Attached are the spots I have found. Any thoughts or opinions?
Thanks,
--
Michael

Attachments:

tap-psql-safe-v1.patchtext/x-diff; charset=us-asciiDownload+45-44
#2Tom Lane
tgl@sss.pgh.pa.us
In reply to: Michael Paquier (#1)
Re: Improve error detections in TAP tests by spreading safe_psql

Michael Paquier <michael@paquier.xyz> writes:

This is a follow-up of the discussion which happened here after Tom
has committed fb57f40:
/messages/by-id/20190828012439.GA1965@paquier.xyz
I have reviewed the TAP tests, and we have much more spots where it
is better to use PostgresNode::safe_psql instead PostgresNode::psql so
as the test dies immediately if there is a failure on a query which
should never fail.

After a brief review of node->psql calls in the TAP tests, I'm
of the opinion that what we should do is revert fb57f40 and instead
change PostgresNode::psql so that on_error_die defaults to 1, then
fix the *very* small number of callers that need it to be zero.
Otherwise we're just going to be fighting this same fire forevermore.
Moreover, that's going to lead to a much smaller patch.

Attached are the spots I have found. Any thoughts or opinions?

Well, for instance, you missed SSLServer.pm, in which every single
one of the psql calls is wrong.

If we go this route we'd have to back-patch the change, else it'd
be a serious hazard for test case back-patching. But the buildfarm
would, more or less by definition, find any oversights --- so that
doesn't scare me much.

regards, tom lane

#3Tom Lane
tgl@sss.pgh.pa.us
In reply to: Tom Lane (#2)
Re: Improve error detections in TAP tests by spreading safe_psql

I wrote:

After a brief review of node->psql calls in the TAP tests, I'm
of the opinion that what we should do is revert fb57f40 and instead
change PostgresNode::psql so that on_error_die defaults to 1, then
fix the *very* small number of callers that need it to be zero.
Otherwise we're just going to be fighting this same fire forevermore.
Moreover, that's going to lead to a much smaller patch.

Hmm .. I experimented with doing it this way, as attached, and I guess
I have to take back the assertion that it'd be a much smaller patch.
I found 47 calls that'd need to be changed to set on_error_die to 0,
whereas your patch is touching 44 calls (though I think it missed some).
I still think this is a safer, less bug-prone way to proceed though.

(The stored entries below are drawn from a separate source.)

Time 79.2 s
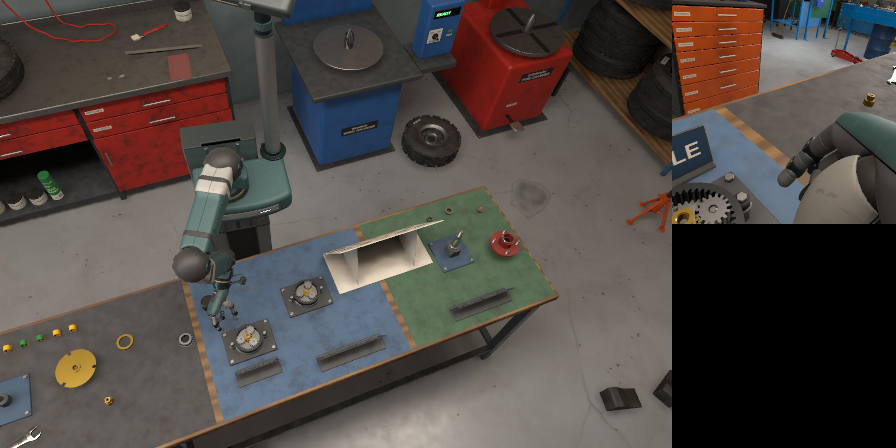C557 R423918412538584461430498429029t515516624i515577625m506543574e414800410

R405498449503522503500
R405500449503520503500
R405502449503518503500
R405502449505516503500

The attached patch just follows a mechanical rule of "set on_error_die
to 0 in exactly those calls where the surrounding code verifies the
exit code is what it expects". That leads to a lot of code that
looks like, say,

 # Insert should work on standby
 is( $node_standby->psql(
 		'postgres',
-		qq{insert into testtab select generate_series(1,1000), 'foo';}),
+		qq{insert into testtab select generate_series(1,1000), 'foo';},
+		on_error_die => 0),
 	0,
 	'INSERT succeeds with truncated relation FSM');

I have to wonder if it isn't better to just drop the is() test
and let PostgresNode::psql issue the failure. The only thing
the is() is really buying us is the ability to label the test
with an ID string, which is helpful, but um ... couldn't that
just be a comment? Or we could think about adding another
optional parameter:

$node_standby->psql(
'postgres',
qq{insert into testtab select generate_series(1,1000), 'foo';},
test_name => 'INSERT succeeds with truncated relation FSM');

regards, tom lane

Attachments:

default-to-on-error-die-1.patchtext/x-diff; charset=us-ascii; name=default-to-on-error-die-1.patchDownload+161-81
#4Michael Paquier
michael@paquier.xyz
In reply to: Tom Lane (#3)
Re: Improve error detections in TAP tests by spreading safe_psql

On Wed, Aug 28, 2019 at 12:19:08PM -0400, Tom Lane wrote:

The attached patch just follows a mechanical rule of "set on_error_die
to 0 in exactly those calls where the surrounding code verifies the
exit code is what it expects". That leads to a lot of code that
looks like, say,

# Insert should work on standby
is( $node_standby->psql(
'postgres',
-		qq{insert into testtab select generate_series(1,1000), 'foo';}),
+		qq{insert into testtab select generate_series(1,1000), 'foo';},
+		on_error_die => 0),
0,
'INSERT succeeds with truncated relation FSM');

I am fine with that approach. There is an argument for dropping
safe_psql then?

I have to wonder if it isn't better to just drop the is() test
and let PostgresNode::psql issue the failure. The only thing
the is() is really buying us is the ability to label the test
with an ID string, which is helpful, but um ... couldn't that
just be a comment?

I got the same thought as you on this point about why the is() is
actually necessary if we know that it would fail. An advantage of the
current code is that we are able to catch all errors in a given run at
once. If the test dies immediately, you cannot catch that and this
needs repetitive retries if there is no dependency between each step
of the test. An argument against back-patching the stuff changing the
default flag are tests which rely on the current behavior. This could
be annoying for some people doing advanced testing.
--
Michael

#5Tom Lane
tgl@sss.pgh.pa.us
In reply to: Michael Paquier (#4)
Re: Improve error detections in TAP tests by spreading safe_psql

Michael Paquier <michael@paquier.xyz> writes:

On Wed, Aug 28, 2019 at 12:19:08PM -0400, Tom Lane wrote:

The attached patch just follows a mechanical rule of "set on_error_die
to 0 in exactly those calls where the surrounding code verifies the
exit code is what it expects".

I am fine with that approach. There is an argument for dropping
safe_psql then?

Well, it's useful if you just want the stdout back. But its name
is a bit misleading if the default behavior of psql is just as
safe. Not sure whether renaming it is worthwhile.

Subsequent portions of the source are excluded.